= Urban university =

University serving an urban community

An urban university (which in some cases may be referred to as an urban-grant university or metropolitan university) is a U.S. term for an institution of higher learning that is socially involved and serves as a resource for educating the citizens and improving the health of the city or region in which it is located. That is, the urban university must be “of” the city as well as “in” the city. A metropolitan university includes a similar mission; however, its research has national and international implications and its student body includes a significant number of international students. Many institutions have further defined what urban and metropolitan universities encompass.

==Definitions==

===Urban Universities===
The Committee on Urban Programs defines an urban university as having "a campus located in a major urban area and a substantial number of commuter students. It provides a broad range of undergraduate, professional, and graduate programs, and makes all levels of higher education more accessible to students living in the urban community. Through urban-oriented education, research, and service strategies, an urban university manifests a deep sense of responsibility to its urban constituencies and attempts to assist them in coping with their problems."

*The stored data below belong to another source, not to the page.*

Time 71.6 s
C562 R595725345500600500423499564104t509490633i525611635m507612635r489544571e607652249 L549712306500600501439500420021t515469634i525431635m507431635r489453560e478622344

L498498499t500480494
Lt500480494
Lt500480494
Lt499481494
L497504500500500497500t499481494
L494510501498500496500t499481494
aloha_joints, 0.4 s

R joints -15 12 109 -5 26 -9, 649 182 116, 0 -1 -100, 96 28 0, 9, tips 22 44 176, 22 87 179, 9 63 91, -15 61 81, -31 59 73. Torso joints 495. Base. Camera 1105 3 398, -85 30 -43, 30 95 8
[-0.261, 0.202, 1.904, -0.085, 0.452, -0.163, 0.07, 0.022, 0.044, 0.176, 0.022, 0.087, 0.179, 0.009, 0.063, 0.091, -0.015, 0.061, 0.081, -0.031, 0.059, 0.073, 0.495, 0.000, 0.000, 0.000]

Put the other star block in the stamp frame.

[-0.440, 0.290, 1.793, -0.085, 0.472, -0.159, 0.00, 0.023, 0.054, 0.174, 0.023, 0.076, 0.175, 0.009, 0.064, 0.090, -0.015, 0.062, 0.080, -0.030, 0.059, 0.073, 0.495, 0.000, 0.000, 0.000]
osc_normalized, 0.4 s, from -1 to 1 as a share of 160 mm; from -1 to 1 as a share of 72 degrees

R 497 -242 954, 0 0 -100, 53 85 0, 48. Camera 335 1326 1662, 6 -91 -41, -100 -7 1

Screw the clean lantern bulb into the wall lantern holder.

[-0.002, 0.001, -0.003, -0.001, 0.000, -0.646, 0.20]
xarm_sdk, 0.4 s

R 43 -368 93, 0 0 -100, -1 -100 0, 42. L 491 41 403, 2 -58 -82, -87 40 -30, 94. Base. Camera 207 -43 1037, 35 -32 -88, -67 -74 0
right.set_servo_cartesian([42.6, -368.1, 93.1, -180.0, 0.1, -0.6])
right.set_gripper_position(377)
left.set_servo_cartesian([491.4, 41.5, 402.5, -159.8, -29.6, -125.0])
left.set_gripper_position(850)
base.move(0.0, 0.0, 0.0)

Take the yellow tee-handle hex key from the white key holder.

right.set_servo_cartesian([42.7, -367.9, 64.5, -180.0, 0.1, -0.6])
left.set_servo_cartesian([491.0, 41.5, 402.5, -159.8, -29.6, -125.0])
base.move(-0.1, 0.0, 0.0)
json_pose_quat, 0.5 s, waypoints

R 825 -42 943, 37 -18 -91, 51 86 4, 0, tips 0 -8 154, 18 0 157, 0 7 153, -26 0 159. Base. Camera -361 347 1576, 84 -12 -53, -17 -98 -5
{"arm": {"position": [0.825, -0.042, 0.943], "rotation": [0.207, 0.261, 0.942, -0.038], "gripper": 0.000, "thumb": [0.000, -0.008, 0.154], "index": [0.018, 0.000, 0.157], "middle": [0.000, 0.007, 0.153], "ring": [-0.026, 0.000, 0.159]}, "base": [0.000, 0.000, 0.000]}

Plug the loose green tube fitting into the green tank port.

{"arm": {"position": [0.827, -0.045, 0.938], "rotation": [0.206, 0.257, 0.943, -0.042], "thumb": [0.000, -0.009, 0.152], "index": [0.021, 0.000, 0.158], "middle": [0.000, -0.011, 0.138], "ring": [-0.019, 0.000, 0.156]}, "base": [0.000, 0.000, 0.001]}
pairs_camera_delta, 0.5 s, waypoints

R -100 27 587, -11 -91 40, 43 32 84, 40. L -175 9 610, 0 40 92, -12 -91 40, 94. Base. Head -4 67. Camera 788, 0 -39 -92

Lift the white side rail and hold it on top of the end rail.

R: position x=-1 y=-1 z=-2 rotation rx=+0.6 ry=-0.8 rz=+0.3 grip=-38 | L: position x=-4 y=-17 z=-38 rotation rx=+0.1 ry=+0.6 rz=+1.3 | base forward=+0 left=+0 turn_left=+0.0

===Metropolitan Universities===
In 1995, P.E. Mulhollan authored the study, "Aligning Missions with Public Expectations: The Case of the Metropolitan Universities" for the book titled Metropolitan Universities: An Emerging Model in American Higher Education and defined a metropolitan university, in its simplest terms, "[as] an institution that accepts all of higher education's traditional values in teaching, research, and professional service, but takes upon itself the additional responsibility of providing leadership to its metropolitan region by using its human and financial resources to improve the region's quality of life."

Furthermore, metropolitan universities like Arizona State University, Ohio State University, University of North Carolina at Charlotte and Florida International University also focus on national as well as global initiatives and issues regarding global sustainability. Through institutes such as the Ohio State University Health Sciences Center for Global Health and the ASU School of Sustainability's Global Institute of Sustainability, research initiatives addressing regional issues are utilized to answer questions on a national and global scale. This is accomplished by sharing technology and innovation with international organizations, research institutes, and serving as models for other research universities.

==Criteria==
At one time the term urban university might be used only to describe institutions located in central cities. This is no longer the case as urban sprawl and the advent of edge cities has not so much made urban obsolete as to change conventional notions of what constitutes urban. Today an urban or metropolitan university is one located in an urban agglomeration irrespective of political boundaries (state lines) or administrative definitions.

An urban or metropolitan university operates with a closely meshed and intertwined mission, milieu, and environment. An operational definition of the urban or metropolitan university would incorporate both its setting and the constituency it serves. The Coalition of Urban and Metropolitan Universities and the Coalition of Urban Serving Universities provide several criteria applying to such institutions in the United States:
1. Location in a major metropolitan area with populations of more than 450,000
2. Dedication to achieving excellence through teaching, research, and public service
3. A diverse student body reflecting the demographic composition of the region
4. Responsiveness and service to the local region as part of the university's mission while striving for national excellence
5. Serves the region not only by providing an educated citizenry and workforce, but also as a cultural and intellectual resource
6. Engages in partnerships with other local organizations
7. Uses practical experience in the urban setting to enhance students' education

More than six dozen universities in the United States would qualify as urban or metropolitan universities under these criteria; however, most land-grant universities are not traditionally considered urban or metropolitan. Indiana University-Purdue University Indianapolis, George Washington University, New York University, Syracuse University, University of California at Los Angeles, Rutgers University, University of Minnesota, Portland State University, University of Louisville, Temple University, University of Washington and University of Nebraska Omaha are examples of well-known urban and metropolitan universities.

The term urban university is sometimes used to refer to public institutions with large part-time and commuter student bodies. Such usage sometimes tacitly assumes relatively low academic standards as implicit in the student body's low income and part-time, commuter status. Clearly, such criteria are not necessary to the definition of an urban university and may reflect subtle racism and classism that tacitly equates certain groups with lower academic abilities and achievement. Insofar as this is true, urban universities have been criticized for contributing to institutional racism.

==History==
The history of university-community relations in 20th century America was characterized by periods of optimism and innovative action followed by disillusionment. During the years when cities were rapidly growing as a result of immigration and migration from the countryside, academics contributed to the search for solutions to urban problems and played a major role in the Progressive movement. After World War I, research became increasingly esoteric, its focus shifting to national and international issues, until, with the 1960s, efforts to find accommodations with a restive local community spawned a wide variety of new programs. The advent of new technology appeared to satisfy needs for both research and jobs, but it also produced new frictions. In the present decade, new models for university-community partnerships and cooperation have evolved and civic engagement has been linked more closely with the educational mission of the urban and metropolitan university.